Previous posts, I studied some ways to clean and transform data. As a reference guide, I’ll collect them here under three sections: Missing data, outliers, and label encoding.
Missing Data
df.info()
A DataFrame method that returns a concise summary of the dataframe, including a ‘non-null count,’ which helps us know the number of missing values.
print(df)
print()
df.info()
planet radius_km moons
0 Mercury 2440 0
1 Venus 6052 0
2 Earth 6371 1
3 Mars 3390 2
4 Jupiter 69911 80
5 Saturn 58232 83
6 Uranus 25362 27
7 Neptune 24622 14
<class 'pandas.core.frame.DataFrame'>
RangeIndex: 8 entries, 0 to 7
Data columns (total 3 columns):
planet 8 non-null object
radius_km 8 non-null int64
moons 8 non-null int64
dtypes: int64(2), object(1)
memory usage: 272.0+ bytes
pd.isna() / pd.isnull()
pd.isna() is a pandas function that returns a same-sized Boolean array indicating whether each value is null (you can also use pd.isnull() as an alias). Note that this function also exists as a DataFrame method.
print(df)
print('\n After pd.isnull(): \n')
pd.isnull(df)
Planet radius_km moons
0 Mercury 2440 NaN
1 Venus 6052 NaN
2 Earth 6371 1.0
3 Mars 3390 NaN
4 Jupiter 69911 80.0
5 Saturn 58232 83.0
6 Uranus 25362 27.0
7 Neptune 24622 14.0
After pd.isnull():
Planet radius_km moons
0 False False True
1 False False True
2 False False False
3 False False True
4 False False False
5 False False False
6 False False False
7 False False False
pd.notna() / pd.notnull()
A pandas function that returns a same-sized Boolean array indicating whether each value is NOT null (you can also use pd.notnull() as an alias). Note that this function also exists as a DataFrame method.
print(df)
print('\n After notnull(): \n')
pd.notnull(df)
Planet radius_km moons
0 Mercury 2440 NaN
1 Venus 6052 NaN
2 Earth 6371 1.0
3 Mars 3390 NaN
4 Jupiter 69911 80.0
5 Saturn 58232 83.0
6 Uranus 25362 27.0
7 Neptune 24622 14.0
After notnull():
Planet radius_km moons
0 True True False
1 True True False
2 True True True
3 True True False
4 True True True
5 True True True
6 True True True
7 True True True
df.fillna()
A DataFrame method that fills in missing values using specified method.
print(df)
print('\n After fillna(): \n')
df.fillna(2)
animal class color legs
0 cardinal Aves red NaN
1 gecko Reptilia green 4.0
2 raven Aves black NaN
After fillna():
animal class color legs
0 cardinal Aves red 2.0
1 gecko Reptilia green 4.0
2 raven Aves black 2.0
df.replace()
A DataFrame method that replaces specified values with other specified values. Can also be applied to pandas Series.
print(df)
print('\n After replace(): \n')
df.replace('Aves', 'bird')
animal class color legs
0 cardinal Aves red 2
1 gecko Reptilia green 4
2 raven Aves black 2
After replace():
animal class color legs
0 cardinal bird red 2
1 gecko Reptilia green 4
2 raven bird black 2
df.dropna()
A DataFrame method that removes rows or columns that contain missing values, depending on the axis you specify.
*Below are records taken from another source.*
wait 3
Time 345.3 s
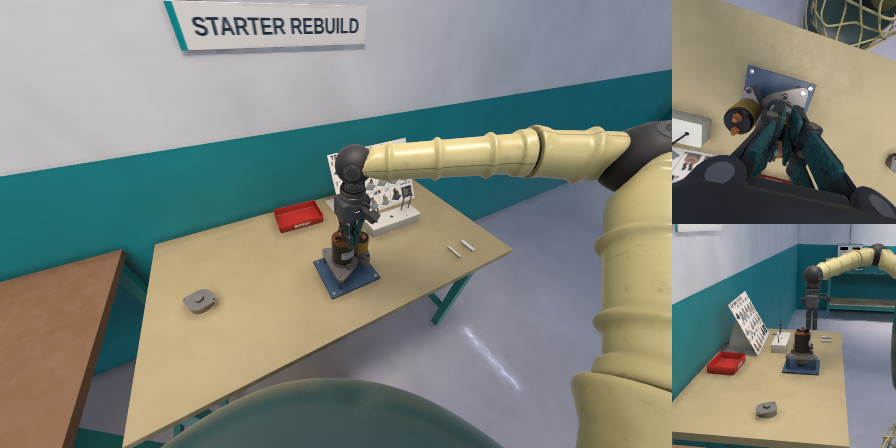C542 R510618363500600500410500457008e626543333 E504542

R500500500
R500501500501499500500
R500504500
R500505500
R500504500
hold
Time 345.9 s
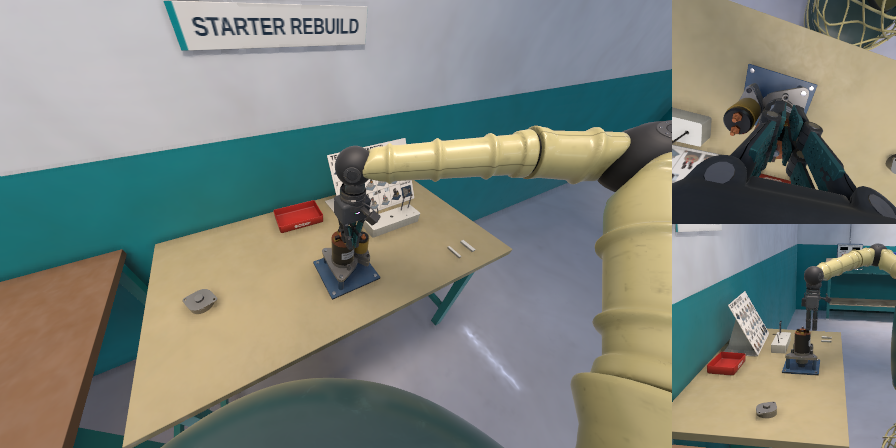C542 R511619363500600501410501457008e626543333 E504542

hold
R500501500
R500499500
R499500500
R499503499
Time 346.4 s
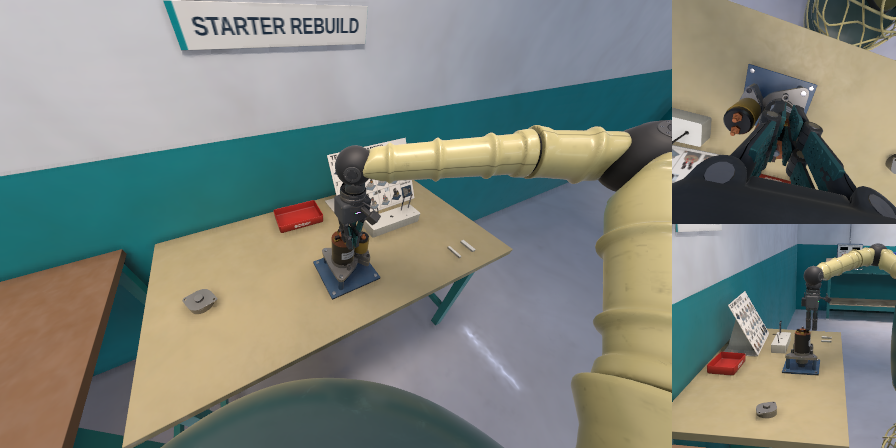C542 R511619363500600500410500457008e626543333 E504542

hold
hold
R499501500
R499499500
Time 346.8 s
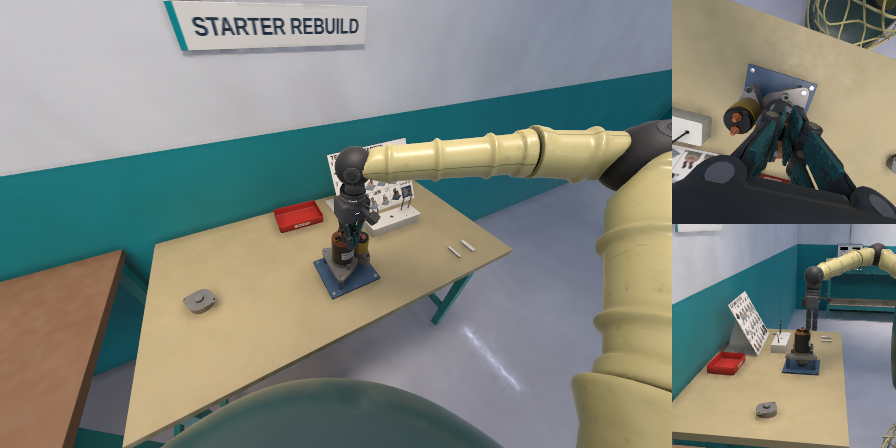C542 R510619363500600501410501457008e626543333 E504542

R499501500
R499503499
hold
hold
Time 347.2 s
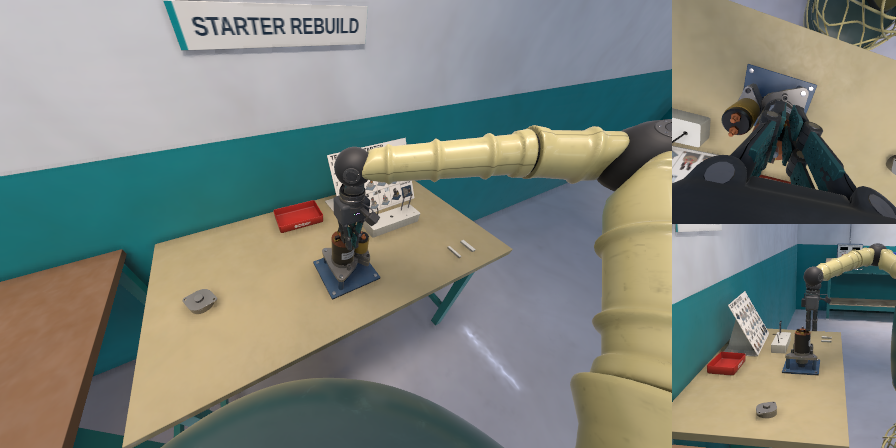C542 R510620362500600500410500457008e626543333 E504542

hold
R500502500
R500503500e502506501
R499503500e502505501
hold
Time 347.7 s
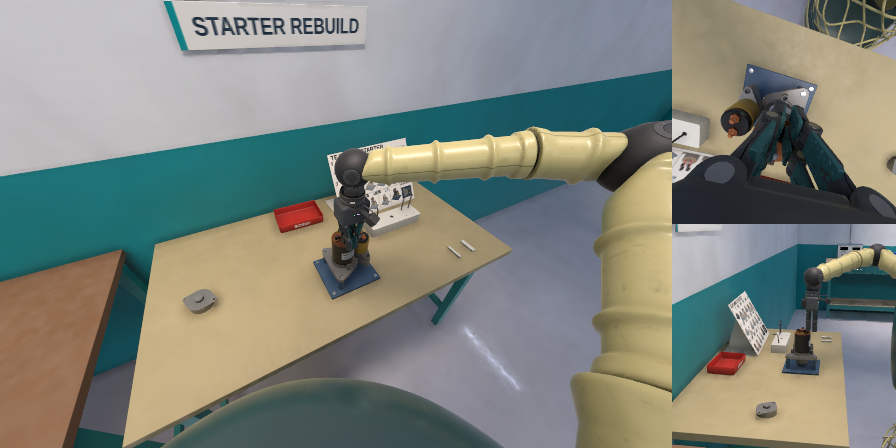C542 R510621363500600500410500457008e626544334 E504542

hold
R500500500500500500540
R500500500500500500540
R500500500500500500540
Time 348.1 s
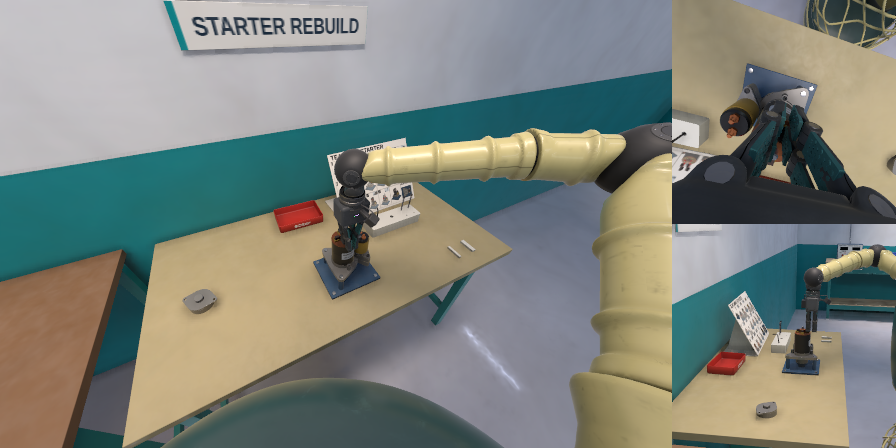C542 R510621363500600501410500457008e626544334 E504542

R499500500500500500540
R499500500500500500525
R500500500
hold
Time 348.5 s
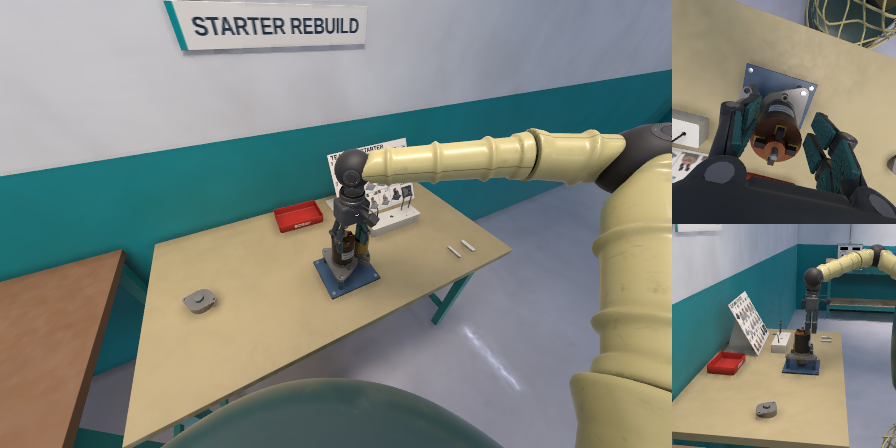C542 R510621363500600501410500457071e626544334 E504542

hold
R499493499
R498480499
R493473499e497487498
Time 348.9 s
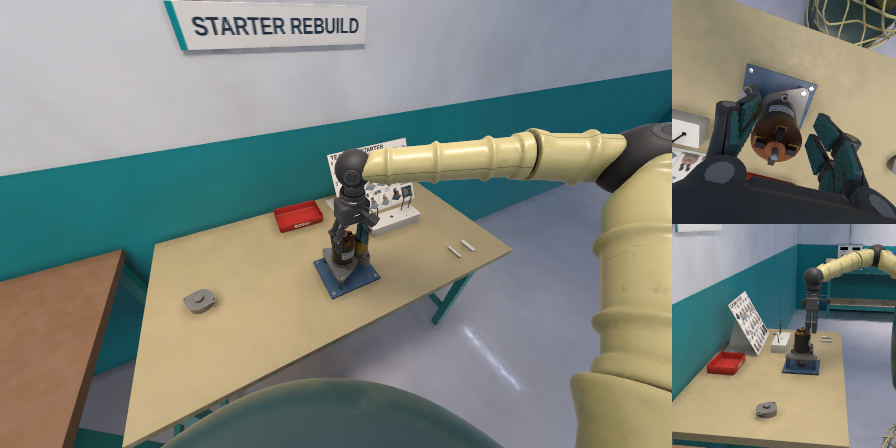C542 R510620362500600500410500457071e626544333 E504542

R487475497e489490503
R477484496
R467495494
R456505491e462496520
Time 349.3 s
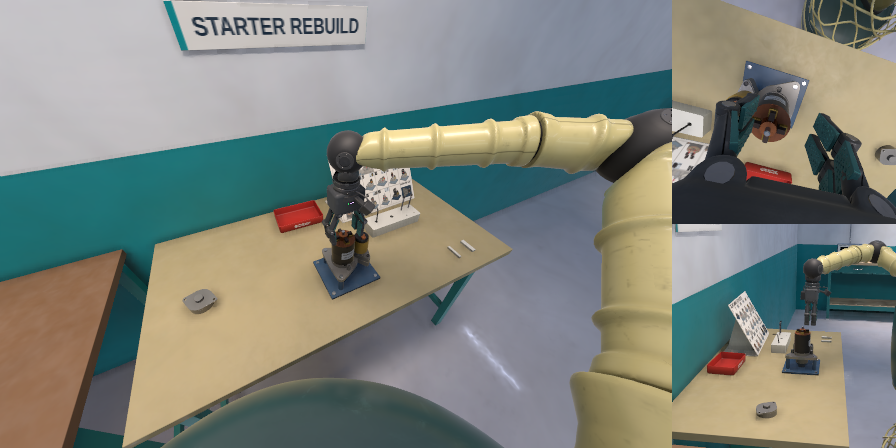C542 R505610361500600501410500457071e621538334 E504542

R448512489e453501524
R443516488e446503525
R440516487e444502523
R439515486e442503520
print('Original df: \n \n', df)
print('\n After dropna(axis=0): \n')
print(df.dropna(axis=0))
print('\n After dropna(axis=1): \n')
print(df.dropna(axis=1))
Original df:
animal class color legs
0 NaN Aves red 2
1 gecko Reptilia green 4
2 raven Aves NaN 2
After dropna(axis=0):
animal class color legs
1 gecko Reptilia green 4
After dropna(axis=1):
class legs
0 Aves 2
1 Reptilia 4
2 Aves 2
Outliers
df.describe()
A DataFrame method that returns general statistics about the dataframe which can help us determine outliers.
print(df)
print()
df.describe()
planet radius_km moons
0 Mercury 2440 0
1 Venus 6052 0
2 Earth 6371 1
3 Mars 3390 2
4 Jupiter 69911 80
5 Saturn 58232 83
6 Uranus 25362 27
7 Neptune 24622 14
radius_km moons
count 8.000000 8.00000
mean 24547.500000 25.87500
std 26191.633528 35.58265
min 2440.000000 0.00000
25% 5386.500000 0.75000
50% 15496.500000 8.00000
75% 33579.500000 40.25000
max 69911.000000 83.00000
sns.boxplot()
A seaborn function that generates a box plot. Data points beyond 1.5x the interquartile range are considered outliers.
Label Encoding
df.astype()
A DataFrame method that allows us to encode its data as a specified dtype. Note that this method can also be used on Series objects.
print(df)
print('\n Original dtypes of df: \n')
print(df.dtypes)
print('\n dtypes after casting \'class\' column as categorical: \n')
df['class'] = df['class'].astype('category')
print(df.dtypes)
Series.cat.codes
A Series attribute that returns the numeric category codes of the series.
# Cast 'class' column as categorical
df['class'] = df['class'].astype('category')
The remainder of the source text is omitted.